There is (currently) no way to vectorize mixture models at the observation level in Stan. This section is to warn users away from attempting to vectorize naively, as it results in a different model. A proper mixture at the observation level is defined as follows, where we assume that lambda, y[n], mu[1], mu[2], and sigma[1], sigma[2] are all scalars and lambda is between 0 and 1.

for (n in 1:N) {
  target += log_sum_exp(log(lambda)
                          + normal_lpdf(y[n] | mu[1], sigma[1]),
                        log1m(lambda)
                          + normal_lpdf(y[n] | mu[2], sigma[2]));

or equivalently

for (n in 1:N)
  target += log_mix(lambda,
                    normal_lpdf(y[n] | mu[1], sigma[1]),
                    normal_lpdf(y[n] | mu[2], sigma[2]));

This definition assumes that each observation \(y_n\) may have arisen from either of the mixture components.
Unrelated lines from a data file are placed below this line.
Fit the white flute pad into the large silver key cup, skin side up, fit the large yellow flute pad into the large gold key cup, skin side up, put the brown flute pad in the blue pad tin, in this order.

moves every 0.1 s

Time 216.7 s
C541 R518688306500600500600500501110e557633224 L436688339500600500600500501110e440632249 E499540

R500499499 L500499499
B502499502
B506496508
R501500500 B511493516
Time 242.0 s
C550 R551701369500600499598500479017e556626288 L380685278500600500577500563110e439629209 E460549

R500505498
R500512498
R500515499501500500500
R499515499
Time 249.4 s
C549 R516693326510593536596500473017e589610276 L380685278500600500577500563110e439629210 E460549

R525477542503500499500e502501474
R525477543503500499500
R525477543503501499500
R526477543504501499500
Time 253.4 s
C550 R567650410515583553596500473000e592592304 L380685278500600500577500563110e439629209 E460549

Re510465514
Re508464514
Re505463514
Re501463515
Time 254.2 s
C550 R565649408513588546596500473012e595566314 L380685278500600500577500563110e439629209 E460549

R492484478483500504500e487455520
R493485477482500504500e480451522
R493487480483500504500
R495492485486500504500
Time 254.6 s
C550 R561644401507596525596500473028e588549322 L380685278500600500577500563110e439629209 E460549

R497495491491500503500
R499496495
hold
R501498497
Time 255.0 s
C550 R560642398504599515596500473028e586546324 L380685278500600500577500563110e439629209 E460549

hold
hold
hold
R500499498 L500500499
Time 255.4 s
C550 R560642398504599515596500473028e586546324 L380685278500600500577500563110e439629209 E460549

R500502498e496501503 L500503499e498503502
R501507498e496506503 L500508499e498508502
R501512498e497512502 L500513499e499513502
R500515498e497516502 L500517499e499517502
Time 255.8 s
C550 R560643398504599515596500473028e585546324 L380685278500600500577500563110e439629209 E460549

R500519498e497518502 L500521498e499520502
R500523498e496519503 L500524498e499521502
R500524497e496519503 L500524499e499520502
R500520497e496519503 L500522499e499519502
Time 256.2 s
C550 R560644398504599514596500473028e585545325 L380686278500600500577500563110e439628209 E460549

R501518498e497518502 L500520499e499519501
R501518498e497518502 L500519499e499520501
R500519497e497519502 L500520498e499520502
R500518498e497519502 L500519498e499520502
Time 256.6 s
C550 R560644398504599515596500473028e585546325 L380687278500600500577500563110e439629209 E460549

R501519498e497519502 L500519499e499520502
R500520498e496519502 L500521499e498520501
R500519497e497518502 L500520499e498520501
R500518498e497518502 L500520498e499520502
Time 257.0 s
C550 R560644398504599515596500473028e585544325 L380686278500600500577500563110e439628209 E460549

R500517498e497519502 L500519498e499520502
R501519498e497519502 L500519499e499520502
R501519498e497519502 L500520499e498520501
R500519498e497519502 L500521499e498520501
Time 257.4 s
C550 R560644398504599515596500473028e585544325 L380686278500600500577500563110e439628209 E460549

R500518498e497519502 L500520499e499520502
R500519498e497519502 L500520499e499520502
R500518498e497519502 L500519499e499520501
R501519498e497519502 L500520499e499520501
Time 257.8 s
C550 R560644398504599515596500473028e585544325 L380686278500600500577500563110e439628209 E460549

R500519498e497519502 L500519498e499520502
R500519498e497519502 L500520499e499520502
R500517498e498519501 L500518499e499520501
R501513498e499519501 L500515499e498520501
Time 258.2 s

The density is \[ p(y \, | \, \lambda, \mu, \sigma) = \prod_{n=1}^N (\lambda * \mathsf{normal}(y_n \, | \, \mu_1, \sigma_1) + (1 - \lambda) * \mathsf{normal}(y_n \, | \, \mu_2, \sigma_2). \]

Contrast the previous model with the following (erroneous) attempt to vectorize the model.

target += log_sum_exp(log(lambda)
                        + normal_lpdf(y | mu[1], sigma[1]),
                      log1m(lambda)
                        + normal_lpdf(y | mu[2], sigma[2]));

or equivalently,

target += log_mix(lambda,
                  normal_lpdf(y | mu[1], sigma[1]),
                  normal_lpdf(y | mu[2], sigma[2]));

This second definition implies that the entire sequence \(y_1, \ldots, y_n\) of observations comes form one component or the other, defining a different density, \[ p(y \, | \, \lambda, \mu, \sigma) = \lambda * \prod_{n=1}^N \mbox{normal}(y_n \, | \, \mu_1, \sigma_1) + (1 - \lambda) * \prod_{n=1}^N \mbox{normal}(y_n \, | \, \mu_2, \sigma_2). \]